NetFlow Analyzer provides several instant reports to monitor bandwidth including top talkers, top protocols, top conversations, and more. Apart from these pre-defined bandwidth reports, NetFlow Analyzer also includes options to search for specific bandwidth usage details based on IP address, host name, protocol, and more.
Bandwidth Monitoring without Probes
NetFlow Analyzer does network bandwidth monitoring using NetFlow. NetFlow exports are collected, correlated, and analyzed to get granular details to monitor bandwidth usage across each WAN link. There is no need for hardware probes to monitor bandwidth usage. NetFlow Analyzer is an all software solution which is suitable for both Windows and Linux.
Real-time Bandwidth Monitoring
Bandwidth monitoring reports for each interface shows the current, average, and peak bandwidth usage patterns across each NetFlow-enabled interface. With these bandwidth usage statistics you can get instant visibility into how much bandwidth was used up by hosts, applications, and conversations across a specific interfaces.
Application-wise Bandwidth Distribution
To monitor bandwidth utilized by different applications, NetFlow Analyzer gives you instant visibility into which applications are using up maximum bandwidth. You can also drill down to see the top sources, destinations and conversations using the bandwidth. With such granular detail, network troubleshooting and problem resolution take far less time than with traditional tools.
Cisco NBAR:
Cisco NBAR (Network Based Application Recognition) engine runs on the IOS and does deep packet inspection to identify applications riding on regular ports. For example TCP 80 can be identified as kazza2, BitTorrent, Napster etc. The respective utilization, volume and speed can be polled through SNMP protocol over time.

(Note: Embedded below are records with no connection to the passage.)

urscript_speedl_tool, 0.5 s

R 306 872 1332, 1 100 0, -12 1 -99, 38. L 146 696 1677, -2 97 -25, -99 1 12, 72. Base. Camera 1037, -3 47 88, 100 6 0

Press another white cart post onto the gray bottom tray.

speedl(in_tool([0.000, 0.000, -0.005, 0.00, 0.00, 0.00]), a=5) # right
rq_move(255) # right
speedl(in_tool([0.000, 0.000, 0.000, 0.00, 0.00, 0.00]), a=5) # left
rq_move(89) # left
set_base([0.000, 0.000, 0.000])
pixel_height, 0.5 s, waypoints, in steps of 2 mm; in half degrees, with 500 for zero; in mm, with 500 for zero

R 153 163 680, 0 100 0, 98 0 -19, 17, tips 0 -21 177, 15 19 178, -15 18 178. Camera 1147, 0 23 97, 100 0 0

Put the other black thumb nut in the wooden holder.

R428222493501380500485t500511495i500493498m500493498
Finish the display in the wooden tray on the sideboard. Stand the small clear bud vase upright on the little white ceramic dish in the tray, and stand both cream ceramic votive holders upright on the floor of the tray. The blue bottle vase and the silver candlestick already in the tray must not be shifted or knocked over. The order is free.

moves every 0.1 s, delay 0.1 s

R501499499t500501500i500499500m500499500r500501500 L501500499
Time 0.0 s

NBAR reports are very useful to set the Quality of Service (CB-QoS) policies. NBAR and QoS policies can work together to prevent bandwidth stealing applications and increase the efficiency of business critical applications.

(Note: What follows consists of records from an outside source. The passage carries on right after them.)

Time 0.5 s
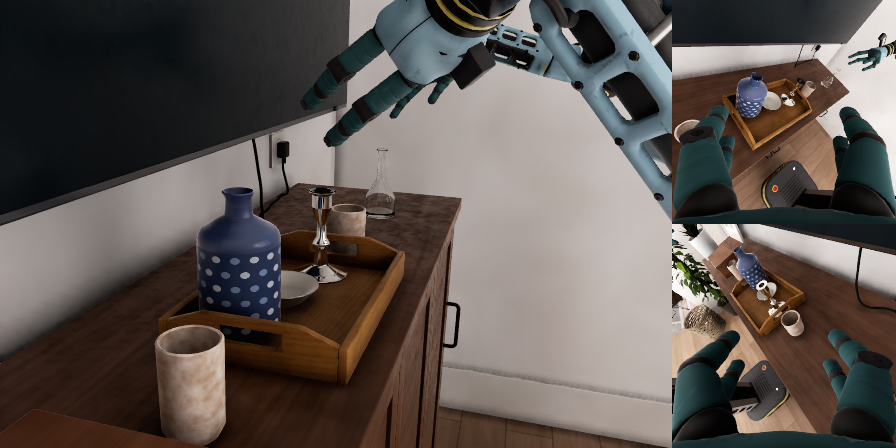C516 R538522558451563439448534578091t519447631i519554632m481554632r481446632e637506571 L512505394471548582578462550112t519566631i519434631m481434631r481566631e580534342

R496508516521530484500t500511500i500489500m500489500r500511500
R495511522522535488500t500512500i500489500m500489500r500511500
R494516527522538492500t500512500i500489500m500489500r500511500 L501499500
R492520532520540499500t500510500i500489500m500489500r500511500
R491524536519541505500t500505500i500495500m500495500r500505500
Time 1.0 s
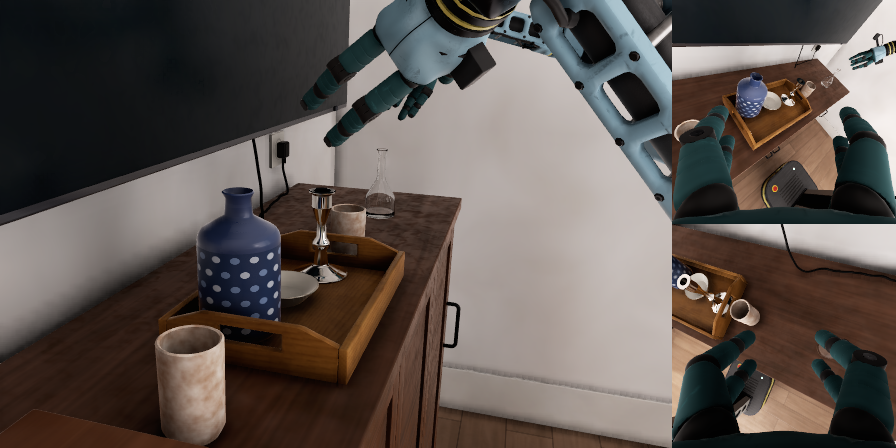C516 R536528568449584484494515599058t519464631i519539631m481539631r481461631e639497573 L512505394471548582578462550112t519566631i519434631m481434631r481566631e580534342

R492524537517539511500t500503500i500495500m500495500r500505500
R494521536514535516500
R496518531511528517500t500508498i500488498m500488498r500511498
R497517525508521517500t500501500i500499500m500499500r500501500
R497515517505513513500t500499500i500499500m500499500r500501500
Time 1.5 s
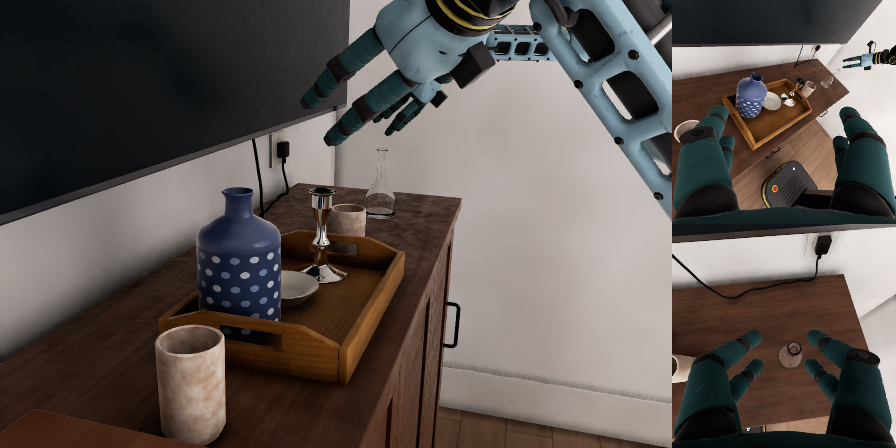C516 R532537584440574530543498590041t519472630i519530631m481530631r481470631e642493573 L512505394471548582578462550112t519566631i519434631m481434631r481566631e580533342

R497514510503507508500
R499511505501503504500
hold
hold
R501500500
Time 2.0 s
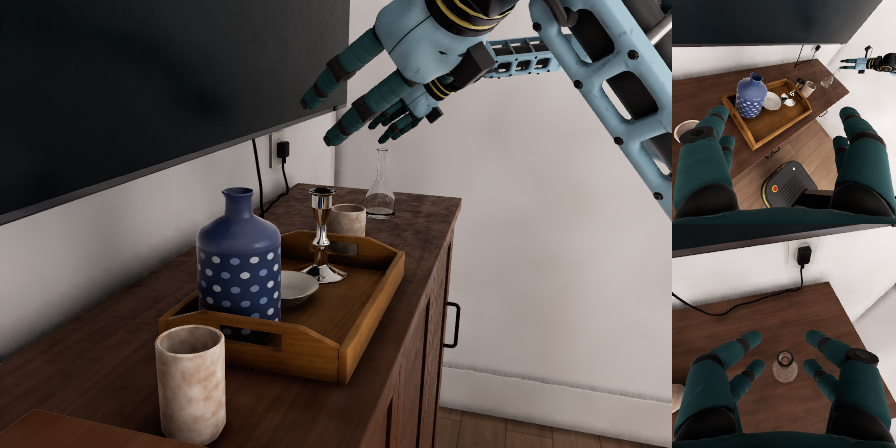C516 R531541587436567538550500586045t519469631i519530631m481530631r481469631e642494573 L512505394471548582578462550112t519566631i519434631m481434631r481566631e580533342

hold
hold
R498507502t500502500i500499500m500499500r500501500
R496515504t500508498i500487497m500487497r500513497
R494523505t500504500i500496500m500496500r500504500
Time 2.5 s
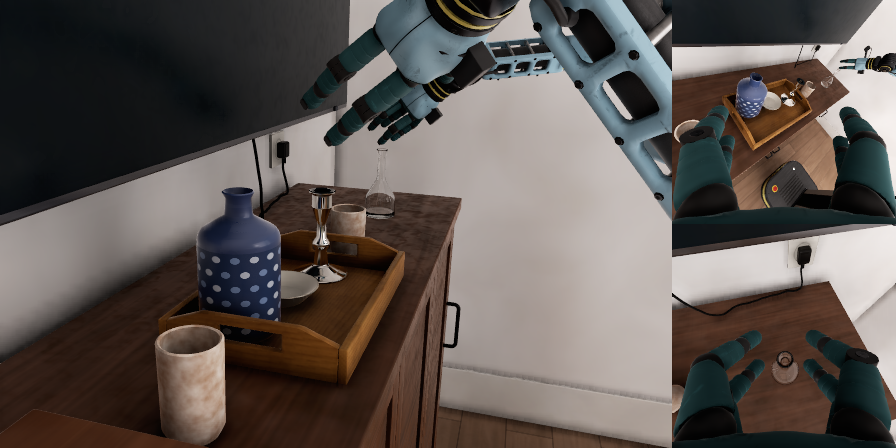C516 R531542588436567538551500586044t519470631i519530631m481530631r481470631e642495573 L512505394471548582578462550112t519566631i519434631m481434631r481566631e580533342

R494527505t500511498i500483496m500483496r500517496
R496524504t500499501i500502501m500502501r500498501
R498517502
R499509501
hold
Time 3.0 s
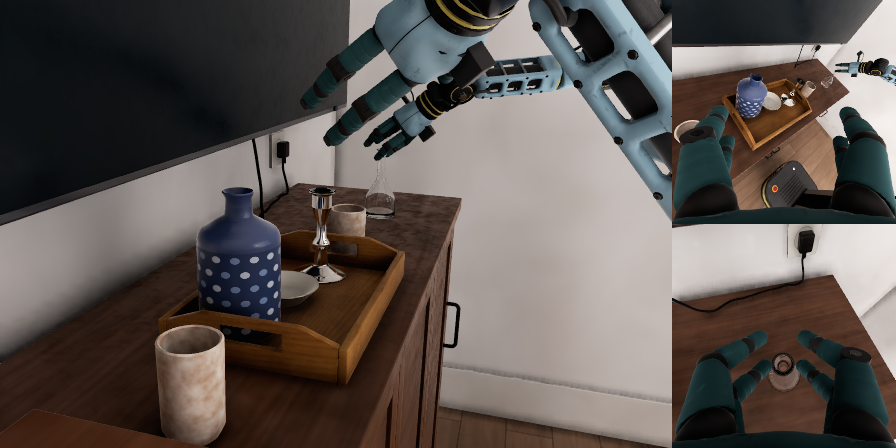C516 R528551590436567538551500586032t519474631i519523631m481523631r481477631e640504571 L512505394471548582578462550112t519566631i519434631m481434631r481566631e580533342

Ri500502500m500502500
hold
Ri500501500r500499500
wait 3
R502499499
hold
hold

Cisco CB-QoS (Class Based - Quality of Service):
We have discussed a lot about deploying CB-QoS policies for improved network performance. You can find CB-QoS blog series in this link. Cisco CB-QoS is the simplest way to prioritize network traffic.
Having insights over pre and post policy metrics, network administrators can modify their CB-QoS policy configuration for improved performance and to avoid any impact to business critical applications due to misconfiguration.
This is why we call ManageEngine NetFlow Analyzer is a powerful traffic analysis and forensic solution for a network of any size. Try our 30 days all feature version and write your queries to netflowanalyzer-support@manageengine.com
Thanks
Raj
One of the common problems Network Administrators face while using ingress based NetFlow configuration is reporting of incorrect DSCP markings for the traffic going out from the WAN interfaces. This is absolutely due to the behavior of the ingress based NetFlow export configuration and this can be fixed by enabling egress based NetFlow data export.
Most of the enterprises deploy ISP provisioned circuits to its branch offices and configure output QoS markings on WAN interfaces for traffic prioritization. This ensures that business critical applications are given high priority for optimum performance. The following picture depicts a typical enterprise way of connecting branch offices and datacenters.
An Enterprise headquarters is connected to its branch offices and datacenter using an ISP circuit. The edge router in HQ is enabled with ingress based NetFlow data export. Let’s see how NetFlow Analyzer interprets QoS markings using the flow record.
As I mentioned earlier NetFlow data export is ingress based. Whenever a host with IP address 1.1.1.1 inside the LAN network starts sending data to server B in the branch office, the HQ router creates a NetFlow record in the cache with the following entries.
| Field | Src IP | Dst IP | Port | Protocol | DSCP | Src Inf | Dst Inf |
| Data | 192.168.1.2 | 10.1.10.1 | 2113 | TCP | Default | LAN – Fa0/0 | WAN-Serial0/0/0 |
In the meanwhile due to the output QoS policy configuration in the WAN interface, the DSCP code of the traffic is altered to a high priority value and routed. And this priority change is not captured in the ingress based NetFlow traffic exported to Analyzer server since the flow cache was populated before the QoS policy action. Due to this NetFlow Analyzer reports the right DSCP value for the incoming traffic on the LAN interface and since the same flow record is used to calculate the out traffic for the WAN, WAN interface does not report the prioritized DSCP value on the outgoing traffic.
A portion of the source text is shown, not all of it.